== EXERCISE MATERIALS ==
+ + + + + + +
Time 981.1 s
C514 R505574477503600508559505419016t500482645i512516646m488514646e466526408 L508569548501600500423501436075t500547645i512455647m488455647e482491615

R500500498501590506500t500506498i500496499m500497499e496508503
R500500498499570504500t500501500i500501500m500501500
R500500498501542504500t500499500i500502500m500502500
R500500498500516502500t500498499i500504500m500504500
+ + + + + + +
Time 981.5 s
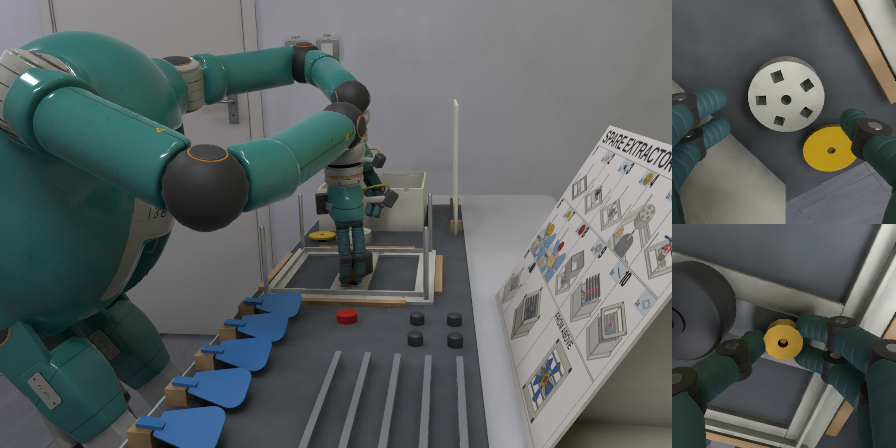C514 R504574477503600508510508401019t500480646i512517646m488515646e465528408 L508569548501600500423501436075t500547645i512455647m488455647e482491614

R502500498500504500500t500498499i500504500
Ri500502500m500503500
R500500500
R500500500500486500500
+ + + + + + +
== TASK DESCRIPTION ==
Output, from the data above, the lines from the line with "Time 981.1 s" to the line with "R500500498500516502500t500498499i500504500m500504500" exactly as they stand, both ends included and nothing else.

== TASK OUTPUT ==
Time 981.1 s
C514 R505574477503600508559505419016t500482645i512516646m488514646e466526408 L508569548501600500423501436075t500547645i512455647m488455647e482491615

R500500498501590506500t500506498i500496499m500497499e496508503
R500500498499570504500t500501500i500501500m500501500
R500500498501542504500t500499500i500502500m500502500
R500500498500516502500t500498499i500504500m500504500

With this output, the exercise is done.